Domestic services are always to be remunerated, and no agreement may subsist in


law in which it is stipulated that any domestic service shall be absolutely gratuitous,
unless it be admitted that slavery may be established in this country through a
covenant entered into between the interested parties.

Articles 1583, 1584, and 1585 of the Civil Code prescribe rules governing the hiring
of services of domestics servants, the conditions of such hire, the term during which
the service may rendered and the wages that accrue to the servant, also the duties
of the latter and of the master. The first of the articles cited provides that a hiring

for life by either of the contracting parties is void, and, according to the last of three
articles just mentioned, besides what is prescribed in the preceding articles with
regard to masters and servants, the provisions of special laws and local ordinances
shall be observed.

During the regime of the former sovereignty, the police regulations governing
domestic service, of the date of September 9, 1848, were in force, article 19 of
which it is ordered that all usurious conduct toward the servants and employees of
every class is prohibited, and the master who, under pretext of an advance of pay
or of having paid the debts or the taxes of his servant, shall have succeeded in
retaining the latter in his service at his house, shall be compelled to pay to such
servant all arrears due him and any damages he may have occasioned him, and the
master shall also be fined.

The aforementioned article 1585 of the Civil Code undoubtedly refers to the
provisions of the regulations just cited.

When legal regulations prohibit even a usurious contract and all abuses prejudicial
to subordinates and servant, in connection with their salaries and wages, it will be
understood at once that the compact whereby service rendered by a domestic
servant in the house of any inhabitant of this country is to be gratuitous, is in all
respects reprehensible and censurable; and consequently, the contention of the
plaintiff, that until the defendant shall have paid him her debt she must serve him in
his house gratuitously is absolutely inadmissible.

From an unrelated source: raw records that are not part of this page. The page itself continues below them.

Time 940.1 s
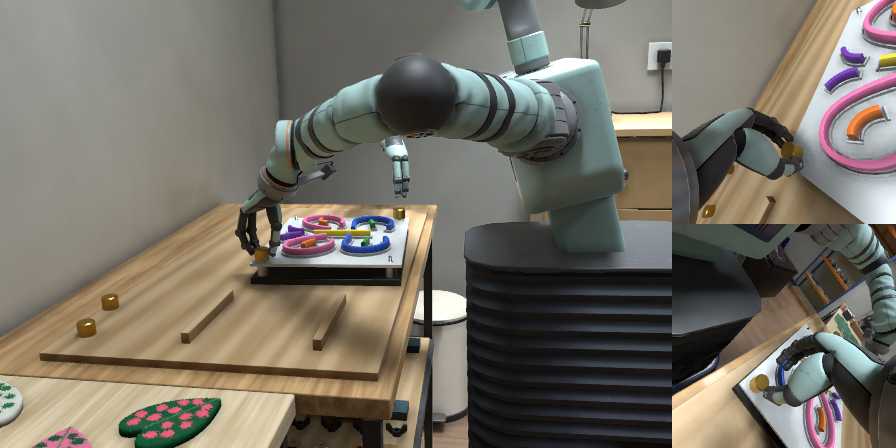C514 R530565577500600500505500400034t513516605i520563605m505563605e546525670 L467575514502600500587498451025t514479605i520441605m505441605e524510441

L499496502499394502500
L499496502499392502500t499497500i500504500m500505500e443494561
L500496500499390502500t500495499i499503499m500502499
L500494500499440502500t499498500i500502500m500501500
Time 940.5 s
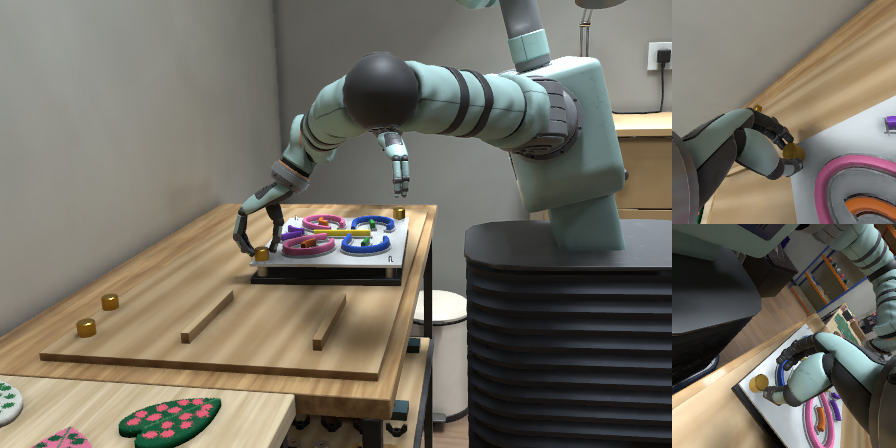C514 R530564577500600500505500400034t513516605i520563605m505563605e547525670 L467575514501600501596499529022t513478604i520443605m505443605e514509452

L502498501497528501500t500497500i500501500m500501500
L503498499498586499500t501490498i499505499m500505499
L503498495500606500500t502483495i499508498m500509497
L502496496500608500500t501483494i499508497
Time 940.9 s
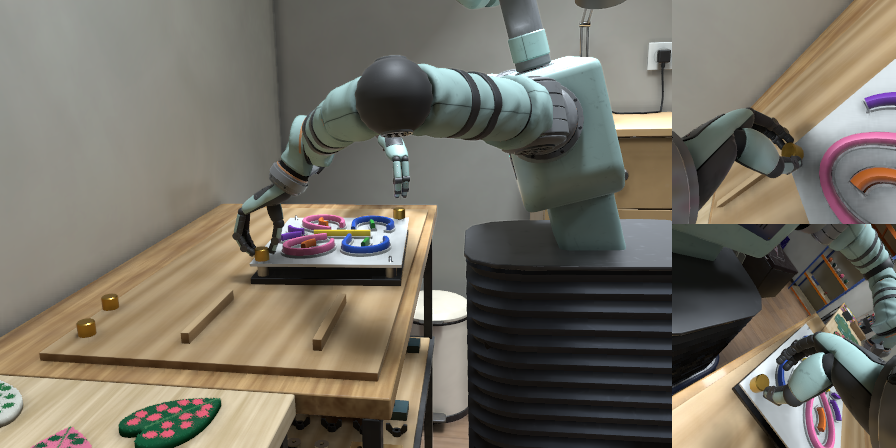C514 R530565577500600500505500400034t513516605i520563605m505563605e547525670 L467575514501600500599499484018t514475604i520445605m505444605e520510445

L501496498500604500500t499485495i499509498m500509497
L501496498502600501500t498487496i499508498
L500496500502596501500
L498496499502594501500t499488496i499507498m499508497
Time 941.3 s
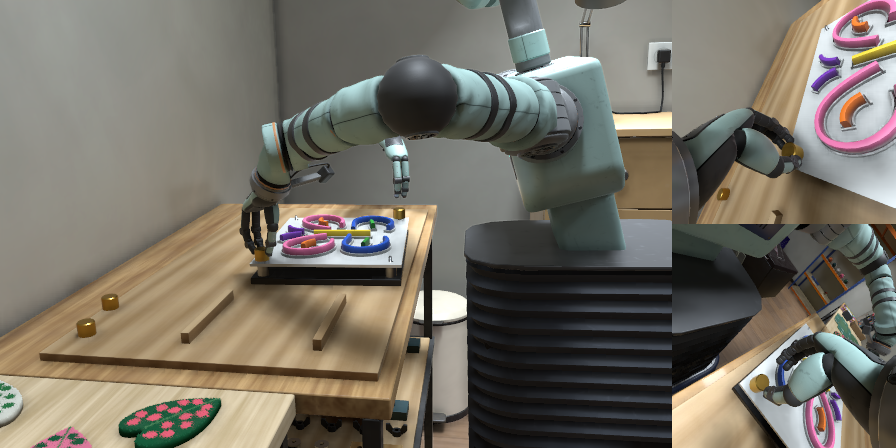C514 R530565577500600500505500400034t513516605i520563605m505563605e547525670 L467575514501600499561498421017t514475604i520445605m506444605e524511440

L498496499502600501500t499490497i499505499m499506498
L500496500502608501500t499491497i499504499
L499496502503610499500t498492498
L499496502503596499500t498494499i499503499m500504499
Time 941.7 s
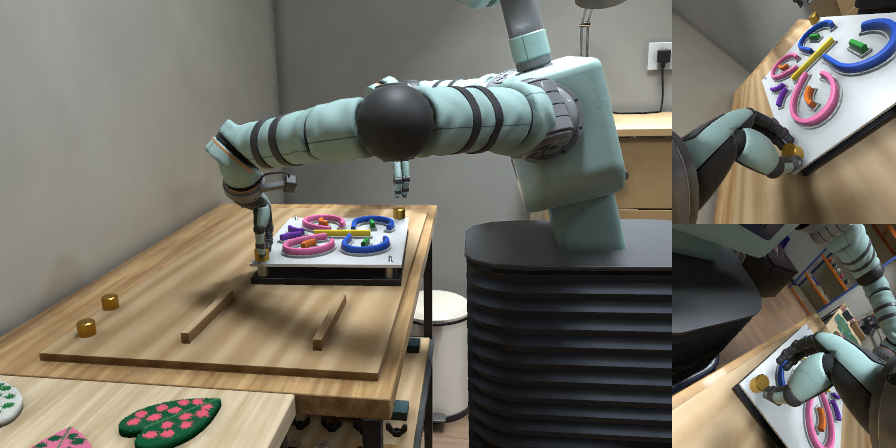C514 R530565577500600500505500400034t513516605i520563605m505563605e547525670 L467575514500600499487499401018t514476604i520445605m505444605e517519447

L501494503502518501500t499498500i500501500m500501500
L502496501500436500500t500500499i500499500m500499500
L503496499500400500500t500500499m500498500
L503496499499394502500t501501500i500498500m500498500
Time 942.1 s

The trial record discloses no legal reason for the rejection of the findings of fact and
of law contained in the judgment appealed from, nor for an allowance of the errors
attributed appealed from, nor for an allowance of the errors attributed thereto; on
the contrary, the reasons hereinabove stated show the propriety of the said
judgment.

For the foregoing reasons, and accepting those set forth in the judgment appealed
from, it is proper, in our opinion, to affirm and we hereby affirm the said judgment,
with the costs against the appellant.

Arellano, C. J., Johnson, Moreland and Trent, JJ., concur.